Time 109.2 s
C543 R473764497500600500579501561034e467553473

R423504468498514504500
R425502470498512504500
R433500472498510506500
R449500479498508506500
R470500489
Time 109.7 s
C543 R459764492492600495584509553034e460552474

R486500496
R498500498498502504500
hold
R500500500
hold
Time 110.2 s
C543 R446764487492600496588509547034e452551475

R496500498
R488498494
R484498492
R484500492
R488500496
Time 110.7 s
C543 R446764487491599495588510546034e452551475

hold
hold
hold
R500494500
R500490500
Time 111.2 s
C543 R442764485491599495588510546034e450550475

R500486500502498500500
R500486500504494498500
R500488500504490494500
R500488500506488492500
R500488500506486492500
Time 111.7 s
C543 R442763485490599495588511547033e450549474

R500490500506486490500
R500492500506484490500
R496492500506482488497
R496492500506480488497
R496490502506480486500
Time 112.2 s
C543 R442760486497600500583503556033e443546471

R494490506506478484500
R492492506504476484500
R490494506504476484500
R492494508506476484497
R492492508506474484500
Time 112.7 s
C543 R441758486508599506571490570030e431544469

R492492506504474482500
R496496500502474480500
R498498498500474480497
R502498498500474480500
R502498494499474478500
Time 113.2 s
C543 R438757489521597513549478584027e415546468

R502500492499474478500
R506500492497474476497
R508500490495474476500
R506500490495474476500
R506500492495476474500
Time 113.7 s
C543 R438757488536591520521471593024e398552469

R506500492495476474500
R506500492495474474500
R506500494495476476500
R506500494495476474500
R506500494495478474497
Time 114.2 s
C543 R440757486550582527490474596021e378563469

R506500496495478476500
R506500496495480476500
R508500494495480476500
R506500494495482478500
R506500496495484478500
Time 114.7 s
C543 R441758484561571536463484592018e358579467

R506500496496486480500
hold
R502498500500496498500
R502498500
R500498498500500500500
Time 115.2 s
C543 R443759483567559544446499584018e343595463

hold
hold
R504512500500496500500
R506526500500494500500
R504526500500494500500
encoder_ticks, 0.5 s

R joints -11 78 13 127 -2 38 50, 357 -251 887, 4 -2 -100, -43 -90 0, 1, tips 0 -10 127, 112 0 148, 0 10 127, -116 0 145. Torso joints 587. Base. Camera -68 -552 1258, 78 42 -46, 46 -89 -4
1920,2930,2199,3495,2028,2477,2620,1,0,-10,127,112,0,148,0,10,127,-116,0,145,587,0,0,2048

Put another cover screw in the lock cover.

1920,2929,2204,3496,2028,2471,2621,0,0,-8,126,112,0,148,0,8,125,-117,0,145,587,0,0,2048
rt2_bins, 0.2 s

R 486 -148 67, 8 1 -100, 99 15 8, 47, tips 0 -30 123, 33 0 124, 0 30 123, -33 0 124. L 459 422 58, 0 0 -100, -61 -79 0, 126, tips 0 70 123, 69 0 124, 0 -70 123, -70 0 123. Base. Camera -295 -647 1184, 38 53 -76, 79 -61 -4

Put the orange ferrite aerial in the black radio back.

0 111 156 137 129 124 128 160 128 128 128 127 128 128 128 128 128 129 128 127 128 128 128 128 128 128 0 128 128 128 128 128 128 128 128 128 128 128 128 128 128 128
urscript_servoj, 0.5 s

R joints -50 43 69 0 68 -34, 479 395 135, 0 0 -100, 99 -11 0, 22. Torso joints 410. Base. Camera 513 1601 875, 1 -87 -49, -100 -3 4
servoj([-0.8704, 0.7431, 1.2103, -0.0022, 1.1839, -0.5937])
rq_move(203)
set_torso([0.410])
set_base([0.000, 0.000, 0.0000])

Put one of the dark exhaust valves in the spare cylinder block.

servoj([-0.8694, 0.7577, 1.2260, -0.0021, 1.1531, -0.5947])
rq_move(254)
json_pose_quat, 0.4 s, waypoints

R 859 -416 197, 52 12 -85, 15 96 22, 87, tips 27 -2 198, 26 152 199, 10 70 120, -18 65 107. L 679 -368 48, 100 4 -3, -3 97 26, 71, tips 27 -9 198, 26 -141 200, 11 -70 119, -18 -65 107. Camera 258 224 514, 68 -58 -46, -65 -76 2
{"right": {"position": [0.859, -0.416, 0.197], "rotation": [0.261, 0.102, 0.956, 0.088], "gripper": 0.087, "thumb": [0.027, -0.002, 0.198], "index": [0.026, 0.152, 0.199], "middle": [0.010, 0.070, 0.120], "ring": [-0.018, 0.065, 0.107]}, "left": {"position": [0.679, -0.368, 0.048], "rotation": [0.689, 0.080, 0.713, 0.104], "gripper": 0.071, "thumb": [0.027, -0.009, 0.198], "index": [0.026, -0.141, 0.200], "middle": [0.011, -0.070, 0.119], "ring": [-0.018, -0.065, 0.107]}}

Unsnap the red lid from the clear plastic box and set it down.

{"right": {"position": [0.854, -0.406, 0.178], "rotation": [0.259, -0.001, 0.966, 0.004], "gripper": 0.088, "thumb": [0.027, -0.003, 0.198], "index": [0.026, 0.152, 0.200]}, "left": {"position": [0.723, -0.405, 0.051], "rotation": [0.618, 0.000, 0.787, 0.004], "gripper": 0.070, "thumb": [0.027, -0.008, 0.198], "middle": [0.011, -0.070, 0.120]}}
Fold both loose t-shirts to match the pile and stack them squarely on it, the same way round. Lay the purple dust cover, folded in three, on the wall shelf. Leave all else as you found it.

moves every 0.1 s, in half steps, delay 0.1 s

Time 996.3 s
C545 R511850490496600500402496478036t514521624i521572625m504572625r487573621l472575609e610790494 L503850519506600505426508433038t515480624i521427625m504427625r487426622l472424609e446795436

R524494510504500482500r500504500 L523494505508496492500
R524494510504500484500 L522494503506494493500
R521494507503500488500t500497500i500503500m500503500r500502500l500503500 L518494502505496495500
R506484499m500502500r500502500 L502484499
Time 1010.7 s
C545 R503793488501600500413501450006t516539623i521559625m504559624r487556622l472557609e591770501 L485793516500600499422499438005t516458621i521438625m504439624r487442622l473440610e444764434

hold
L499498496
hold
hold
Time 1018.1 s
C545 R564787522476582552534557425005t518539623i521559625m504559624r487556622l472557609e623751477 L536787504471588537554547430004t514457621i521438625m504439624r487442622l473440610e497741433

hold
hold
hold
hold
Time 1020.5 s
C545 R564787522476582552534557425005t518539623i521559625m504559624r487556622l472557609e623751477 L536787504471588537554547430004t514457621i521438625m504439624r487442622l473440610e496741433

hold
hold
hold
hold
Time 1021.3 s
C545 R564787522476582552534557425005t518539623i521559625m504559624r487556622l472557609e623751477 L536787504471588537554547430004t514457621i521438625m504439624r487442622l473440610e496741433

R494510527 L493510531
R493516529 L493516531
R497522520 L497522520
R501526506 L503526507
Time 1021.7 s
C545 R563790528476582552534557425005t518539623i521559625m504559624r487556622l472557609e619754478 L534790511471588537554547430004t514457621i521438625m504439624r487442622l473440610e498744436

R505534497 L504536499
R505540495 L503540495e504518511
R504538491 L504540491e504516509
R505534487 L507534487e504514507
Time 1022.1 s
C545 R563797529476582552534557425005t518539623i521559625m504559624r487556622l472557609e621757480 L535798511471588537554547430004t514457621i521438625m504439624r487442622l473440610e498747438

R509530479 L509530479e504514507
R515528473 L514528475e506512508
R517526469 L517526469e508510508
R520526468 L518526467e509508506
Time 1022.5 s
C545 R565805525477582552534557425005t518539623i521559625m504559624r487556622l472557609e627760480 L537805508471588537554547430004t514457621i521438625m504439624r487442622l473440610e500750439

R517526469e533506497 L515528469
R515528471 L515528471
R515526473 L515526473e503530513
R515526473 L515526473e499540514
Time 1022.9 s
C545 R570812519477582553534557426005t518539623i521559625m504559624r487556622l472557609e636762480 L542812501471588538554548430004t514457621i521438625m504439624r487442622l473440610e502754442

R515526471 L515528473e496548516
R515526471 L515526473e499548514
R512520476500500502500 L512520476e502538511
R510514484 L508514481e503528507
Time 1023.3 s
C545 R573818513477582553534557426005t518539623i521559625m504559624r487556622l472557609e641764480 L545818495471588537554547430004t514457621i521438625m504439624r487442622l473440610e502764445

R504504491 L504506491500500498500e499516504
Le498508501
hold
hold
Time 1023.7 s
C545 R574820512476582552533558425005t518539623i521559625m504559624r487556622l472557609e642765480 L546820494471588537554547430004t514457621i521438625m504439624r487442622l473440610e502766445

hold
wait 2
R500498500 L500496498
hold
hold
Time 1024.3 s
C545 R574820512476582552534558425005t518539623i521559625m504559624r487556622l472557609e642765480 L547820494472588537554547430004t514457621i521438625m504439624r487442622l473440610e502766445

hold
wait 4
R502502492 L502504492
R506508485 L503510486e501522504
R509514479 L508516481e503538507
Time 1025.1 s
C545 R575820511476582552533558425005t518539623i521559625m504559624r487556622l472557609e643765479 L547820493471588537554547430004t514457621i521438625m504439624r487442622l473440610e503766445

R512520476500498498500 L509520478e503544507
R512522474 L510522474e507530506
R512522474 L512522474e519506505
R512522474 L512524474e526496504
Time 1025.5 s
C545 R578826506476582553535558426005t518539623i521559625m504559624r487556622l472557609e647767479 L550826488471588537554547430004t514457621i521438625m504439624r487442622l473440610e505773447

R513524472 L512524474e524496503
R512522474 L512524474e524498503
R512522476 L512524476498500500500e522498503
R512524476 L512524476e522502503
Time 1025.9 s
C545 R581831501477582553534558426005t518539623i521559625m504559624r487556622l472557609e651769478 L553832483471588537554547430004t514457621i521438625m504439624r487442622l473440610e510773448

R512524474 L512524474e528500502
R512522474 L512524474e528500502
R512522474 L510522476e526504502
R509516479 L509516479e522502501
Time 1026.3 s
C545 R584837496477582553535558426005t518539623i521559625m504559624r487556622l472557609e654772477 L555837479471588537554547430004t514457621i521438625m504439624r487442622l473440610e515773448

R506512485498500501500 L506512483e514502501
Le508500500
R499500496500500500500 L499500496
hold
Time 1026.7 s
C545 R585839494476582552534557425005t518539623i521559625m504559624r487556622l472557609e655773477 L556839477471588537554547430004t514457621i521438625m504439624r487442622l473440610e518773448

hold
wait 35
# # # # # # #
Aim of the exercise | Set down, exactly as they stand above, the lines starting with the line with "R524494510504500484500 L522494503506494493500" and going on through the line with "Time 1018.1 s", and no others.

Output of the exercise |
R524494510504500484500 L522494503506494493500
R521494507503500488500t500497500i500503500m500503500r500502500l500503500 L518494502505496495500
R506484499m500502500r500502500 L502484499
Time 1010.7 s
C545 R503793488501600500413501450006t516539623i521559625m504559624r487556622l472557609e591770501 L485793516500600499422499438005t516458621i521438625m504439624r487442622l473440610e444764434

hold
L499498496
hold
hold
Time 1018.1 s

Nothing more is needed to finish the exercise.